No specific antidote is available for T-2 mycotoxin exposure. Provide supportive measures, addressing respiratory and cardiovascular status as necessary. If the patient complains of eye pain or tearing, irrigate the eyes with copious amounts of water.

In all suspected cases involving T-2 mycotoxin exposure, admission to the hospital is warranted. Supportive care should be instituted, with particular attention to the prevention of superinfection. Depending on the time of exposure and the presenting symptoms, serial lymphocyte counts may help identify patients who are immunocompromised.


Required consultants are dictated by the disease course. Pulmonary consultation may be required for severe dyspnea of hemoptysis. A hematologist may be consulted for patients presenting with severe pancytopenia. Contact the local poison control center for additional clinical guidance. Some larger cities' poison control centers may have specific guidelines to follow concerning weapons of mass destruction.

Consult the Federal Bureau of Investigations and Department of Homeland Security in any situation when nuclear, biological, or chemical weapon exposure is suspected.


Physical barrier protection of the skin, mucous membranes, and airway provided by use of HAZMAT suits or chemical protective mask and clothing, such as MOPP (Mission Oriented Protective Posture) gear, are the only effective methods of protection. The Skin Exposure Reduction Paste Against Chemical Warfare Agents (SERPACWA) has been shown to block dermal irritation in animal studies and can be applied at closure points of protective garments as well as to any exposed skin. SERPACWA is approved by the US Food and Drug Administration (FDA) for use in conjunction with MOPP gear to reduce or delay the absorption of chemical warfare agents through the skin when is applied prior to exposure.[2]

Because T-2 toxin is readily found in grains, spices, and herbs and cannot be inactivated with normal sterilizing methods such as ultraviolet, autoclaving, and heat, food supplies must be screened to prevent large outbreaks.[29, 30] Rapid screening assays to detect and measure T-2 toxin include microplate enzyme-linked immunosorbent assays (ELISAs) and immunochromatographic devices, and lateral flow immunoassays.[31]  

Vaccines, monoclonal antibodies, and chemo-protective pre-treatments are being studied in animal models, but are not yet available.[2]



Medication Summary

The use of activated charcoal is advocated to patients who have orally ingested the toxin. Some sources advocate the use of activated charcoal even after inhalational exposure, with the rationale that the toxin that is adherent to the oral mucosa may be bound.[32] While not clinically tested in humans, theoretical use exists for administering colony-stimulating factors to patients presenting with bone marrow suppression.

Antidotes, adsorbent

Class Summary

These agents are used to neutralize toxins.[26]

Activated charcoal (Liqui-Char, Super-Char, Insta-Char, Actidose)

Believed to adsorb ingested toxin, thereby preventing absorption and removing toxin from the GI tract, preventing further cellular damage.
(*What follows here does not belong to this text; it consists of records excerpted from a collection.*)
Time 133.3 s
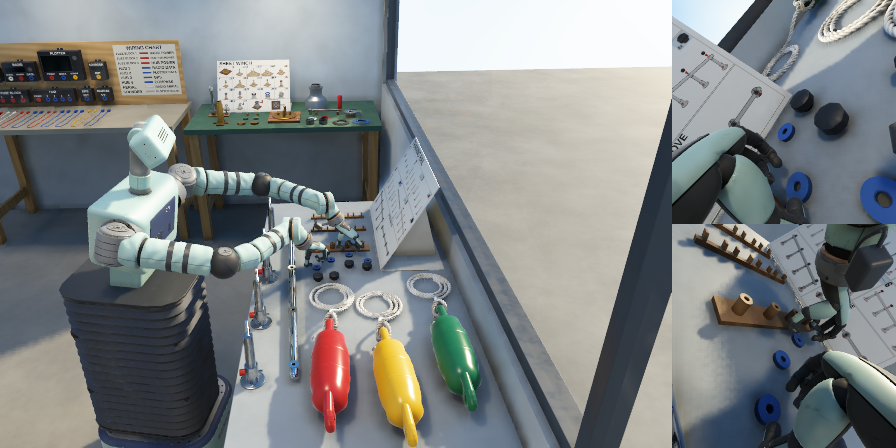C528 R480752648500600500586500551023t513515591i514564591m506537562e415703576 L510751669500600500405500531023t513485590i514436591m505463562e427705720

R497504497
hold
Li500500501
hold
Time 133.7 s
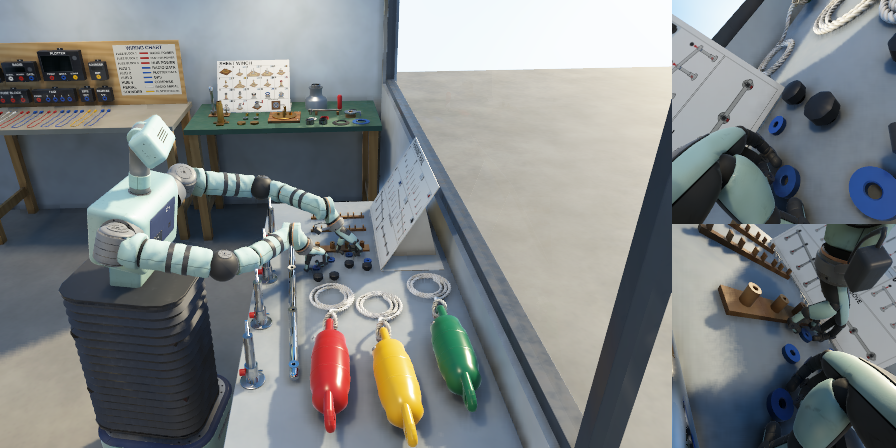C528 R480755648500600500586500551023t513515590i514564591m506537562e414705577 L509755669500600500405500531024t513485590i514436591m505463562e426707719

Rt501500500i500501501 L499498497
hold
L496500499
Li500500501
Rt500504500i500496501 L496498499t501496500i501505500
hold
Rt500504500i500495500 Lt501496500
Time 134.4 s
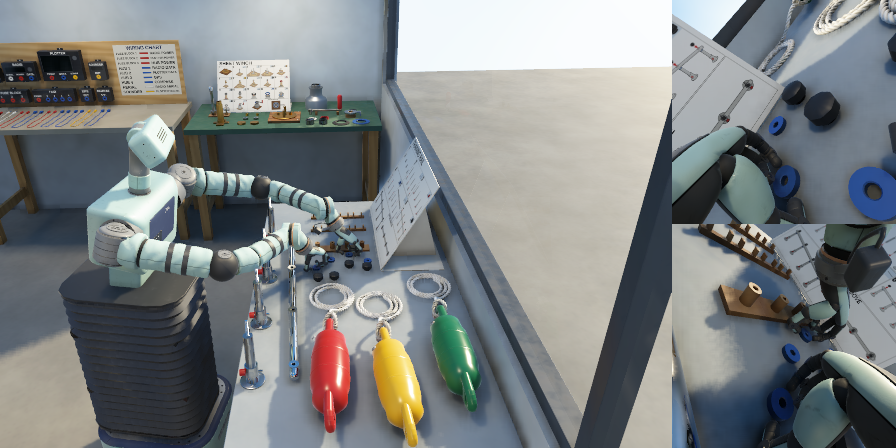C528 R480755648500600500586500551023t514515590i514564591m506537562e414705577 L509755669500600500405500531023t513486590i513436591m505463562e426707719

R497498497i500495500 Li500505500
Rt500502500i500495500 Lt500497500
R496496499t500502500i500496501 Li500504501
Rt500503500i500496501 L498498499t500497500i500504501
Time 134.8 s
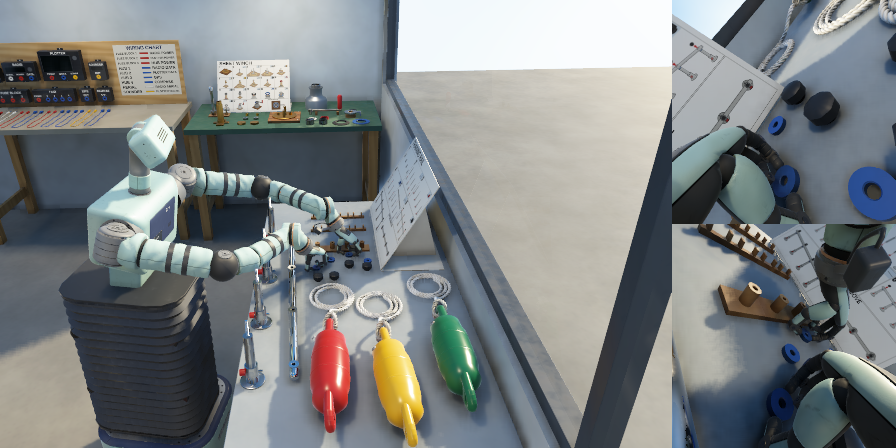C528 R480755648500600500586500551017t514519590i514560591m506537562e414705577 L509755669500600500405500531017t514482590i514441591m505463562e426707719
Granulocyte-stimulating factors

Class Summary

These agents are used to correct severe neutropenia.

Filgrastim (Neupogen)

Granulocyte colony-stimulating factor that activates and stimulates production, maturation, migration, and cytotoxicity of neutrophils. Although not demonstrated or indicated for use in T-2 mycotoxin exposure, may be theoretical use for granulocyte-stimulating factors for patients presenting with severe neutropenia; in this setting, conduct use with hematology consultation.